Nas celebrações papais no Vaticano, em geral, uma estátua de Nossa Senhora com Jesus no colo tem lugar de destaque. Descubra a história dessa obra de arte
Paulo Teixeira / Aleteia
Missa com o Papa no Vaticano é uma coisa linda. Coral, sons, incenso, as belas palavras do Pontífice e a emoção dos fiéis. Sempre do lado esquerdo do altar é colocada uma estátua da Virgem Maria. Em Geral, uma imagem de Maria com o menino Jesus no colo. Diante dessa obra de arte os papes fazem reverência, oferecem incenso e demonstram afeto à Mãe de Deus.
Interessante pensar que na Basílica de São Pedro, com seus cinco séculos de história, uma estátua relativamente recente é colocada em destaque. Para ter uma noção, o baldaquino do altar da Basílica de São Pedro foi construído por Gian Lorenzo Bernini no início de 1600 com o bronze do Panteão, que data dos primeiros séculos da era Cristã.
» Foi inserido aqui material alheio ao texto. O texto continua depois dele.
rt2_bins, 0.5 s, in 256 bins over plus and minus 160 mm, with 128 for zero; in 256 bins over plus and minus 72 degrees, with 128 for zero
Já a estátua de Nossa Senhora colocada sobre o baldaquino, junto ao altar, é do século XIX e realizada em madeira.
Uma relíquia da arte sacra brasileira, desconhecida por muitos no Brasil, tornou-se parte essencial das liturgias papais no Vaticano. A peça, uma escultura de madeira de Nossa Senhora de Montserrat, foi um presente do presidente João Goulart ao Papa Paulo VI em 1963, por ocasião do início de seu ministério petrino.
A entrega da escultura ocorreu durante um almoço na embaixada brasileira junto à Santa Sé, em julho de 1963, onde Goulart a entregou pessoalmente a membros da Cúria Romana. Desde então, a imagem integra o acervo do Vaticano, sob a tutela do Ofício das Celebrações Litúrgicas Pontifícias.
O Papa Paulo VI, conhecido por sua apreciação por esculturas em madeira, designou que a imagem fosse colocada em sua antessala pontifícia. Em 2011, o Papa Bento XVI foi além, determinando que a peça acompanhasse as principais celebrações na Basílica Vaticana e na Praça de São Pedro.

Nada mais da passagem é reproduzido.